If you’ve opened up Google Analytics recently and thought, “this doesn’t look right” — you’re not alone.
Over the past few months, we’ve been seeing a strange (and pretty consistent) pattern across a wide range of client accounts. What started as a small anomaly in October quickly turned into something much more widespread.
Let’s break down what’s actually happening, what we found, and what you should do about it.
The issue: what we’re seeing
Around late September / early October, we started noticing unusual spikes in direct traffic across multiple client websites.
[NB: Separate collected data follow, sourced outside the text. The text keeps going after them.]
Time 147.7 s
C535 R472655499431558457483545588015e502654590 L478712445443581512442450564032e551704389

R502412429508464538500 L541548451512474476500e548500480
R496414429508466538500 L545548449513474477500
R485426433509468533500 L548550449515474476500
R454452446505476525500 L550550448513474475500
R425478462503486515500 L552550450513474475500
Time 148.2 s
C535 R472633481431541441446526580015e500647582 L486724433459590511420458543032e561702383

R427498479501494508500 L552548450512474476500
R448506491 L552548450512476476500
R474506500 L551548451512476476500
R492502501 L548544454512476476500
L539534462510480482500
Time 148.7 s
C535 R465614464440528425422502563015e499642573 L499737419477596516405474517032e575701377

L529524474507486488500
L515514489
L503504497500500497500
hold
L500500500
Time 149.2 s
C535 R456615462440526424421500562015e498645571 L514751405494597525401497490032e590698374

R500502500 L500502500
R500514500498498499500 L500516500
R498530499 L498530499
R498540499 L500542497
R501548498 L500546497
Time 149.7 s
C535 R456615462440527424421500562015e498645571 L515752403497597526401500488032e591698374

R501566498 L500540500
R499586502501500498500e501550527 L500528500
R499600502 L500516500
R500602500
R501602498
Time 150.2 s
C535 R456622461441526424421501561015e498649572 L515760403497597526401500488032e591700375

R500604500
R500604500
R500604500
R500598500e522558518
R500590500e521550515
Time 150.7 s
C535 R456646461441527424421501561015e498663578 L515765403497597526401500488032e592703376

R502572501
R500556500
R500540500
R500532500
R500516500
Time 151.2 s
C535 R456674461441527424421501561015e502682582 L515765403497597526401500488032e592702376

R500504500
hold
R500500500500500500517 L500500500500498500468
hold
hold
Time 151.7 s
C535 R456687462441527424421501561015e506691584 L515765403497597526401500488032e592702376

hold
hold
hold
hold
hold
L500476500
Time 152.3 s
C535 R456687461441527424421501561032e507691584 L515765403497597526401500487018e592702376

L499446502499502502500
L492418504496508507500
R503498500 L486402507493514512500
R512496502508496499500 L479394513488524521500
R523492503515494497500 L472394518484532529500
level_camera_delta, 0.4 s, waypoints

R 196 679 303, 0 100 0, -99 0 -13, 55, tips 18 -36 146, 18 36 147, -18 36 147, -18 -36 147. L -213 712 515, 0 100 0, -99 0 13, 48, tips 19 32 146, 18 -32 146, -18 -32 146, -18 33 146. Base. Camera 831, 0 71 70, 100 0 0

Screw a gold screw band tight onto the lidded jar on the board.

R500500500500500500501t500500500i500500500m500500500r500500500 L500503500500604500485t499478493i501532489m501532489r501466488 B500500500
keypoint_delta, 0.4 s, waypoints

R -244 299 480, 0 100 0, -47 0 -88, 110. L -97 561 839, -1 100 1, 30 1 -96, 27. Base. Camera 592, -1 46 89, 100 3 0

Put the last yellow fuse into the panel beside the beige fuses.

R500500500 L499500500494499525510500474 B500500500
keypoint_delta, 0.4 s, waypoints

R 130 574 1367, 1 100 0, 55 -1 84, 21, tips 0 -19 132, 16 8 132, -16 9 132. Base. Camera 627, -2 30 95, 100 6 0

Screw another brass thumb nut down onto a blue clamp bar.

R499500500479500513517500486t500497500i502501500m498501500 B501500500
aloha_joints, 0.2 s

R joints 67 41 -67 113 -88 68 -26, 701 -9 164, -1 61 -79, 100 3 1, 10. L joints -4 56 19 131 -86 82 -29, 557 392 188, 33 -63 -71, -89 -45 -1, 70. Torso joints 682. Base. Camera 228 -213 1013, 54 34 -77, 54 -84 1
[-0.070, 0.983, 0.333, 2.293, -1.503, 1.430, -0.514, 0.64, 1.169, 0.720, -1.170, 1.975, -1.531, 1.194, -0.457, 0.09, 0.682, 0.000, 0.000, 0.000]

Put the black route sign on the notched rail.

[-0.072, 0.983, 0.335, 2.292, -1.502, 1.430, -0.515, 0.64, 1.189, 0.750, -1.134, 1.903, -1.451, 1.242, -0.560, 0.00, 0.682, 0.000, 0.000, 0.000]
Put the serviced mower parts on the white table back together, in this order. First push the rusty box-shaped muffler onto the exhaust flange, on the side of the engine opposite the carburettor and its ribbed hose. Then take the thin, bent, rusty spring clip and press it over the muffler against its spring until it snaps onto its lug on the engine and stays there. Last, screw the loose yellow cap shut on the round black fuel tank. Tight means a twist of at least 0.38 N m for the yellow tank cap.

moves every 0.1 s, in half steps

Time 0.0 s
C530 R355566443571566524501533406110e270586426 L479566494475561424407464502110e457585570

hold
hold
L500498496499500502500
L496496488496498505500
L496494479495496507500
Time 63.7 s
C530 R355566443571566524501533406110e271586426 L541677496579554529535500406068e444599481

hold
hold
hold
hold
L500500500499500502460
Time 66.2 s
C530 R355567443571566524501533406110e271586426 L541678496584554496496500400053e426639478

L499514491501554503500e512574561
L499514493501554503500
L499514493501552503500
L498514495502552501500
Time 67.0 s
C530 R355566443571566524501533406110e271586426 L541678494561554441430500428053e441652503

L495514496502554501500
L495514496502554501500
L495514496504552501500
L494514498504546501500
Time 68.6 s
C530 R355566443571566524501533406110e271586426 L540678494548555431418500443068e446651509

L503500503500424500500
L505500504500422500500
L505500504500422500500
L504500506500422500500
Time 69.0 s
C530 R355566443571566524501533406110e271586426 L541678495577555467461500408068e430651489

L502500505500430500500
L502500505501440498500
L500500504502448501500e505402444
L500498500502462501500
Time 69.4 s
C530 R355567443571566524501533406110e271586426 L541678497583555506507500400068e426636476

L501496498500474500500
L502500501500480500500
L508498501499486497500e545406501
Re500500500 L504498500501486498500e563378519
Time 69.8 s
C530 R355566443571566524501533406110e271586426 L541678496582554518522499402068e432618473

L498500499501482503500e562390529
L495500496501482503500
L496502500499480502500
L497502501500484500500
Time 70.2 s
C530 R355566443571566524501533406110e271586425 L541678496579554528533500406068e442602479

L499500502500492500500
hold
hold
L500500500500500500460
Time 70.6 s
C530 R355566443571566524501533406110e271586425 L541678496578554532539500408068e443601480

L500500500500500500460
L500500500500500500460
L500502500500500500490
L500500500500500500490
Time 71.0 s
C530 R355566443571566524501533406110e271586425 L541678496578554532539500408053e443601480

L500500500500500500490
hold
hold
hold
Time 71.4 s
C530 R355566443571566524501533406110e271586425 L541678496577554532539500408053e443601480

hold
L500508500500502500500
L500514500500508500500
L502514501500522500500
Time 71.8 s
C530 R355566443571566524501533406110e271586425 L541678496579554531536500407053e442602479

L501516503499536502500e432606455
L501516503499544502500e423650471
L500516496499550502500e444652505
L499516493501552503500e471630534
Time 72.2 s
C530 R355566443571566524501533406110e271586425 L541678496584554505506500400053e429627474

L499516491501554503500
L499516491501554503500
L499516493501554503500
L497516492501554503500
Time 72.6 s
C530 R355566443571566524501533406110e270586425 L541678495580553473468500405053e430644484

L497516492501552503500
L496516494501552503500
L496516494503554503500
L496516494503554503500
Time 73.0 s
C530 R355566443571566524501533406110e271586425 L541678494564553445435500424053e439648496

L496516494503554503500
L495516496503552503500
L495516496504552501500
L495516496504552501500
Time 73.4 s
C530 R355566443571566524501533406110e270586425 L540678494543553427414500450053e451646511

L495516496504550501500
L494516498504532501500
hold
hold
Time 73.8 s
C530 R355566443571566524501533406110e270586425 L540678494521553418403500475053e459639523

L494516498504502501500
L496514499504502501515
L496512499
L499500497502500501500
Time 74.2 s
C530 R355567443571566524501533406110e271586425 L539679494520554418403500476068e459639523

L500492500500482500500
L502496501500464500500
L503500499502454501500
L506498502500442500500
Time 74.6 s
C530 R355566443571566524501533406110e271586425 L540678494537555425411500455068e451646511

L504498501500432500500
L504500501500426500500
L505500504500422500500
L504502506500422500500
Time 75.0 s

At first, it looked isolated. But after reviewing accounts more broadly, a pattern emerged:
- Traffic was coming from China, Singapore, and “(not set)” locations
- It appeared across the vast majority of clients
- It was hitting almost every page on site
- Engagement was extremely low:
- Near-zero time on page
- No meaningful interaction
- Near-zero time on page
In short: lots of traffic, very little value.
Sessions Over time by region
Unfiltered
Filtered
What stood out immediately
When we dug deeper, a few things became very clear.
1. Geography patterns
A large portion of this traffic was coming from specific locations like:
- Lanzhou, Gansu (China)
- Shanghai, Shanghai
- Singapore
- “(not set)”
These aren’t random — many of these locations are known to host data centers.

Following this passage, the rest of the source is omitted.